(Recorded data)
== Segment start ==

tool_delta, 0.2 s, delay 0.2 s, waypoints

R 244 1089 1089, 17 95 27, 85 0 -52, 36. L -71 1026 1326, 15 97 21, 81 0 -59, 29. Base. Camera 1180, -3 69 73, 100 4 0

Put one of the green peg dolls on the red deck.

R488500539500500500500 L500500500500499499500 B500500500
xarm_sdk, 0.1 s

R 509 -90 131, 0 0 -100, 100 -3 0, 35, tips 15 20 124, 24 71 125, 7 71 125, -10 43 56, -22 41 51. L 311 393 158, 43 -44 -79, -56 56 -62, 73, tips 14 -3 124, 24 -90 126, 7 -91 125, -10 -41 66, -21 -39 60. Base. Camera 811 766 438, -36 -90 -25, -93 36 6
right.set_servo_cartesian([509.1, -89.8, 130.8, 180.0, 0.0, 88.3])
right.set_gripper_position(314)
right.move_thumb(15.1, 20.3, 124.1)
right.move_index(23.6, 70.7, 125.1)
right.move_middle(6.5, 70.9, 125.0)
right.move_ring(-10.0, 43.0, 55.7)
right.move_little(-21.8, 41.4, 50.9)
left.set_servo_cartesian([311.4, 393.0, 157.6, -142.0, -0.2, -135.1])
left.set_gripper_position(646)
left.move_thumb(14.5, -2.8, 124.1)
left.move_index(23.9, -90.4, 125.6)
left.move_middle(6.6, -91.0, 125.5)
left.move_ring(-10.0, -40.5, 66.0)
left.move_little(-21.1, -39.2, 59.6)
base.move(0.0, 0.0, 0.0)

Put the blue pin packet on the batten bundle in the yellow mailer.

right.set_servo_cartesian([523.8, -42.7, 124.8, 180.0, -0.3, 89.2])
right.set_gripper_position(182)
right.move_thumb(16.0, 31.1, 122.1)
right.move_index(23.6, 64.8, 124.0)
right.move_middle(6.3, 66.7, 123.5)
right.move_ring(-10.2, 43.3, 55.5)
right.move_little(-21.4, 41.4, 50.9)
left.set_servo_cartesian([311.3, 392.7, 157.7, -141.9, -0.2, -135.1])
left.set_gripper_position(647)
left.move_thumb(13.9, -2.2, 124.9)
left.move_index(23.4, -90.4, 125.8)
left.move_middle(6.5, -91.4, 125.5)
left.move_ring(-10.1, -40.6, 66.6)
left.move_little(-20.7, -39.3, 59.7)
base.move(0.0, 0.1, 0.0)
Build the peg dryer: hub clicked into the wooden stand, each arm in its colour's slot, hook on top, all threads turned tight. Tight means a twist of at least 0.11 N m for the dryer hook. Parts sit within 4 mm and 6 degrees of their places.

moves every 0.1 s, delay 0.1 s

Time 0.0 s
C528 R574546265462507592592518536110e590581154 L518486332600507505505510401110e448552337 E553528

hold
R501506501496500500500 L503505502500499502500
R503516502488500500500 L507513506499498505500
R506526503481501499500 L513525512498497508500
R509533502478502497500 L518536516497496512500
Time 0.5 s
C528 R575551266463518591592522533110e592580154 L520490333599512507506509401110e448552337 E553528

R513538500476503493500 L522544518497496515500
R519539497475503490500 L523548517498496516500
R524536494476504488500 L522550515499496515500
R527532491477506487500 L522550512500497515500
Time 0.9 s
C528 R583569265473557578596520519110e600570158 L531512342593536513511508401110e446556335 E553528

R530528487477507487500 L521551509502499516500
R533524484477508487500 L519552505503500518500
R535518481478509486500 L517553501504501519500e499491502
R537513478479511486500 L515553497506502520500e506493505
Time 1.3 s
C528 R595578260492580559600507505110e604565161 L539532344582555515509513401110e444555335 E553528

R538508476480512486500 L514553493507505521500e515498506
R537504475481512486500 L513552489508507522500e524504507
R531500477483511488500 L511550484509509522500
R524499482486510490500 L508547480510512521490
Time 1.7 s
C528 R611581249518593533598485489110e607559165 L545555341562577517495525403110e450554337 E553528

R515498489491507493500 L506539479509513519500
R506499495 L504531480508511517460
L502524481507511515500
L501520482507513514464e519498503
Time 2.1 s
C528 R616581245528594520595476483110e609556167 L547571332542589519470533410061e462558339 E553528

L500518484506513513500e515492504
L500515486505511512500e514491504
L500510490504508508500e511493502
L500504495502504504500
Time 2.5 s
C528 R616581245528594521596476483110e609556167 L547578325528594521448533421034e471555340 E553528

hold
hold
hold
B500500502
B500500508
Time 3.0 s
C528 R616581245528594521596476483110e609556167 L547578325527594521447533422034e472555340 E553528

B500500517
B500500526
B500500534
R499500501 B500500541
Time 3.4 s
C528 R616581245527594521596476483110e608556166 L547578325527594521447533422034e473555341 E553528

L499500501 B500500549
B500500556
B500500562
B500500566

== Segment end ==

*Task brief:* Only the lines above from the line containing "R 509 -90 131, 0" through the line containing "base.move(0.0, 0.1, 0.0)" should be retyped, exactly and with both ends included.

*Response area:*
R 509 -90 131, 0 0 -100, 100 -3 0, 35, tips 15 20 124, 24 71 125, 7 71 125, -10 43 56, -22 41 51. L 311 393 158, 43 -44 -79, -56 56 -62, 73, tips 14 -3 124, 24 -90 126, 7 -91 125, -10 -41 66, -21 -39 60. Base. Camera 811 766 438, -36 -90 -25, -93 36 6
right.set_servo_cartesian([509.1, -89.8, 130.8, 180.0, 0.0, 88.3])
right.set_gripper_position(314)
right.move_thumb(15.1, 20.3, 124.1)
right.move_index(23.6, 70.7, 125.1)
right.move_middle(6.5, 70.9, 125.0)
right.move_ring(-10.0, 43.0, 55.7)
right.move_little(-21.8, 41.4, 50.9)
left.set_servo_cartesian([311.4, 393.0, 157.6, -142.0, -0.2, -135.1])
left.set_gripper_position(646)
left.move_thumb(14.5, -2.8, 124.1)
left.move_index(23.9, -90.4, 125.6)
left.move_middle(6.6, -91.0, 125.5)
left.move_ring(-10.0, -40.5, 66.0)
left.move_little(-21.1, -39.2, 59.6)
base.move(0.0, 0.0, 0.0)

Put the blue pin packet on the batten bundle in the yellow mailer.

right.set_servo_cartesian([523.8, -42.7, 124.8, 180.0, -0.3, 89.2])
right.set_gripper_position(182)
right.move_thumb(16.0, 31.1, 122.1)
right.move_index(23.6, 64.8, 124.0)
right.move_middle(6.3, 66.7, 123.5)
right.move_ring(-10.2, 43.3, 55.5)
right.move_little(-21.4, 41.4, 50.9)
left.set_servo_cartesian([311.3, 392.7, 157.7, -141.9, -0.2, -135.1])
left.set_gripper_position(647)
left.move_thumb(13.9, -2.2, 124.9)
left.move_index(23.4, -90.4, 125.8)
left.move_middle(6.5, -91.4, 125.5)
left.move_ring(-10.1, -40.6, 66.6)
left.move_little(-20.7, -39.3, 59.7)
base.move(0.0, 0.1, 0.0)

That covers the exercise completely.